紙には漢字と平仮名とカタカナを使った文章が記されていた。
『契約書』
■マンデルブロ大陸、特別区内宿舎にて下働きに従ずる
・作業時間…朝六時~夜八時
・休憩時間…昼休み一時間(食事含む)、お茶休み一時間
・朝食・夕食時間…各三十分
・一日の給金…十ブロー
晃がその文面をスラスラと読み始めたので、女性は驚いた。
「その文をなんなく読めるのか?」
「あ、はい」
「ふむ」
腕を組んで考え込んだ。胸元で組んでいるので胸がドレスからこぼれ落ちそうになっている。そんな姿に晃は目を奪われてたが、急いで首を横に振って目に焼き付いた姿を打ち消した。
「……そうだな。昼までは郵便の仕分け作業に入ってもらう。人手が少なくなっていたところだからな。午後は宿舎の細々した仕事を頼みたい」
そう言うなり、晃の目の前で契約書の内容が次々と変わっていった。記されていた文字が紙から剥がれ、うねって踊りながら新しい文字に変わっていくのだ。
「ではもう一度契約書を読んでほしい」
「あ、はい」
『契約書』
■マンデルブロ大陸、特別区内ウルサの町の郵便舎で仕分け作業に従ずる
・作業時間…朝七時~昼十二時
・一日の給金…十ブロー
■マンデルブロ大陸特別区内宿舎にて下働きに従ずる
・作業時間…昼一時~夕方五時
・一日の給金…五ブロー
以上のことをここに誓う。
※尚契約期間はサインを記した翌日から無期限で有効
「え? あ、あの無期限ってなんですか?」
「そのままの通りだが。なにか?」
「ほかに行くあてもあるまい? それともなにか? アミにでも惚れたのか? あの子の家に帰りたいのか?」
「へ?」
「やめたほうがいいぞ。あの子は」
「え? どうしてです?」
「二十歳も過ぎれば、大概結婚するのだけどな……。あの子はとうに二十歳を過ぎているし……。まぁ君はアミに惚れてる、っていうわけではないのだろう?」
「え、あ、まぁはい」
親切にしてくれていい人だなっては思ってるくらいだから、好きとかなんとかっていう感情はないけれど。あの容姿ですでに二十歳を超えてるの? 僕より二、三歳離れてるくらいかと思ったのに。それにこの女のひとが言うように僕には戻る場所がない。
「なら気にすることはない。さぁさぁサインを」
ずずいと晃の目と鼻の先に契約書を突き付けた。言われるがままペンを握ってサインをしようと紙にペン先を近づけた。
でも本当にサインしていいのだろうか? おかしな仕掛けがあるとか、なにか重要なことを隠しているとかないのだろうか? ふと晃に迷いが生じた。
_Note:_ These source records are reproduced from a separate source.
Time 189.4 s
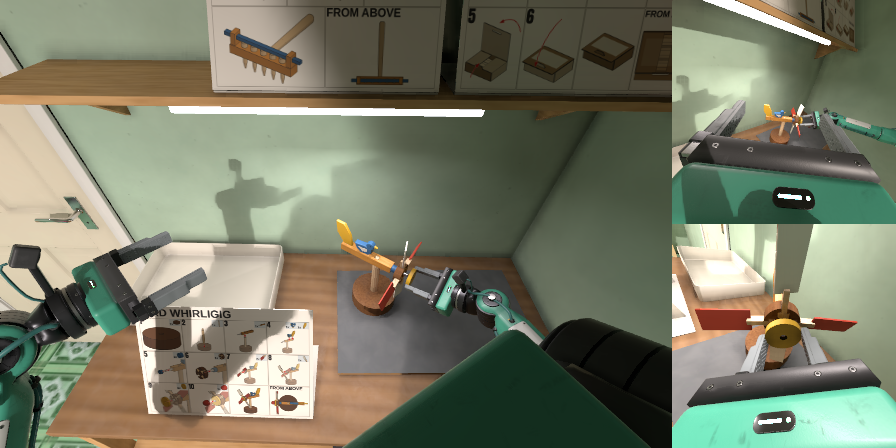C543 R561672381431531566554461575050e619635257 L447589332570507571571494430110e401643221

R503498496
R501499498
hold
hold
「君はここでの生活を、この特別区で学んだらいい。とくに郵便の仕分けは助かるよ。アミにも会えるんだ。いい条件だと思うんだが」
甘く囁く声が晃の頭に語りかけてくる。アミの名前を出されるのと同時に晃は警戒していた硬い心がふんわりと和らいでいったのがわかった。
アミさんに会える――――。頭の中で反芻すると、あっという間に迷いは消え、晃はペンを強く握りサインをしていた。